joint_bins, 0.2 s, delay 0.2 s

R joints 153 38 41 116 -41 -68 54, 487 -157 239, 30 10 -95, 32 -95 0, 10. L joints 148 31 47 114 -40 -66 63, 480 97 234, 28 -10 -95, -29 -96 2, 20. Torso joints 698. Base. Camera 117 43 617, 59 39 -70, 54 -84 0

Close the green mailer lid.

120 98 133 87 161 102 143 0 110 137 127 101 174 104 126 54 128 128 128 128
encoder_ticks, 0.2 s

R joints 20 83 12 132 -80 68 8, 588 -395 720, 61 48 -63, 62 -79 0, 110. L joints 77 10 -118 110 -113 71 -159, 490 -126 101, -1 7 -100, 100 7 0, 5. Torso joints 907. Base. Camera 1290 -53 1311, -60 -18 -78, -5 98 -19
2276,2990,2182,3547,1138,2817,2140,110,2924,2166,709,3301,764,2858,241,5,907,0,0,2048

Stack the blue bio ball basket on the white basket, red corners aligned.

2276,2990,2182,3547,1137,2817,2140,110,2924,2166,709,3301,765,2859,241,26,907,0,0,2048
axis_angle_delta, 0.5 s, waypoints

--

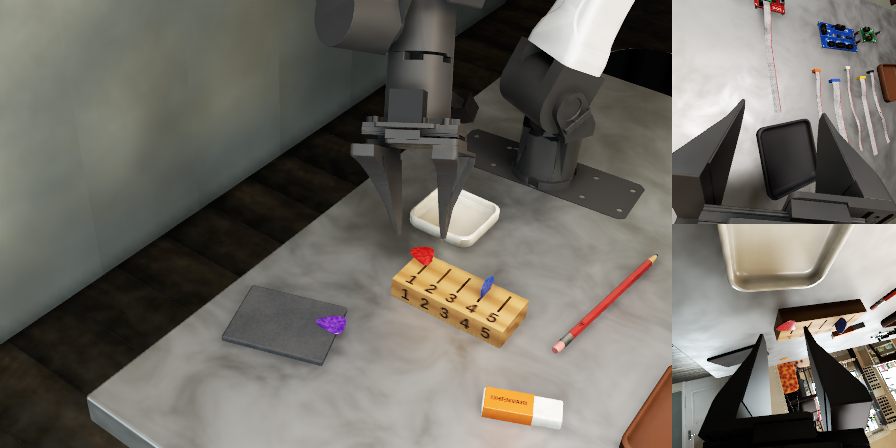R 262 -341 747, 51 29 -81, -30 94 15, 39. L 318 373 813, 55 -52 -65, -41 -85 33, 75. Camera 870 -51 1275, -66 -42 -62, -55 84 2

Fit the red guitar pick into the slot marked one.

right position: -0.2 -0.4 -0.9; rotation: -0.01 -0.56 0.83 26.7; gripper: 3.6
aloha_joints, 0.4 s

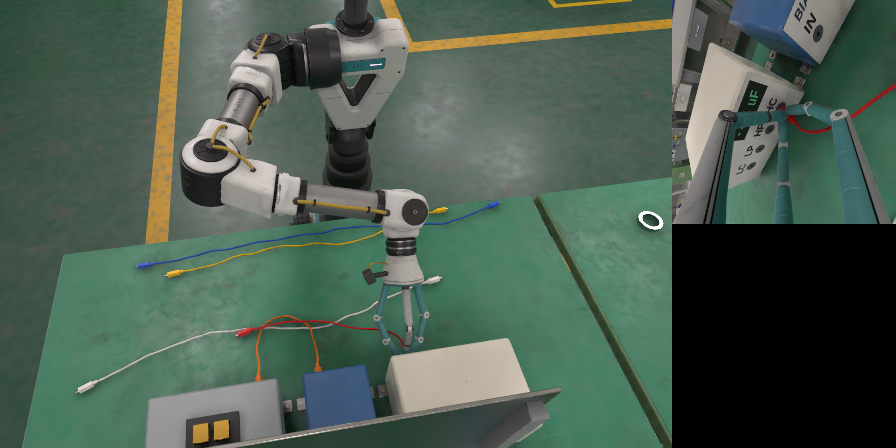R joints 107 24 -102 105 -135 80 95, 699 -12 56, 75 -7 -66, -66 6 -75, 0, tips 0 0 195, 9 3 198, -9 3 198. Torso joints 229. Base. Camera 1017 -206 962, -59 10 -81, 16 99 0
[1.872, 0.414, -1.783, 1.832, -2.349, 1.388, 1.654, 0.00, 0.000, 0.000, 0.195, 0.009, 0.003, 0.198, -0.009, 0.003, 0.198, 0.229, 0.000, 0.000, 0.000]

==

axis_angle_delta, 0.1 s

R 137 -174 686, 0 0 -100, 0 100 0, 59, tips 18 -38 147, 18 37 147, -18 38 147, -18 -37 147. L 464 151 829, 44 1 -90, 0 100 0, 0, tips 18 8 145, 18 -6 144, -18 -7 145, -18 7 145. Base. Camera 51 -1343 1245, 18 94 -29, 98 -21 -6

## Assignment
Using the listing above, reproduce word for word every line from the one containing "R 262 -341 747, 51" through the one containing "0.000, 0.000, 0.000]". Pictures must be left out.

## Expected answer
R 262 -341 747, 51 29 -81, -30 94 15, 39. L 318 373 813, 55 -52 -65, -41 -85 33, 75. Camera 870 -51 1275, -66 -42 -62, -55 84 2

Fit the red guitar pick into the slot marked one.

right position: -0.2 -0.4 -0.9; rotation: -0.01 -0.56 0.83 26.7; gripper: 3.6
aloha_joints, 0.4 s

R joints 107 24 -102 105 -135 80 95, 699 -12 56, 75 -7 -66, -66 6 -75, 0, tips 0 0 195, 9 3 198, -9 3 198. Torso joints 229. Base. Camera 1017 -206 962, -59 10 -81, 16 99 0
[1.872, 0.414, -1.783, 1.832, -2.349, 1.388, 1.654, 0.00, 0.000, 0.000, 0.195, 0.009, 0.003, 0.198, -0.009, 0.003, 0.198, 0.229, 0.000, 0.000, 0.000]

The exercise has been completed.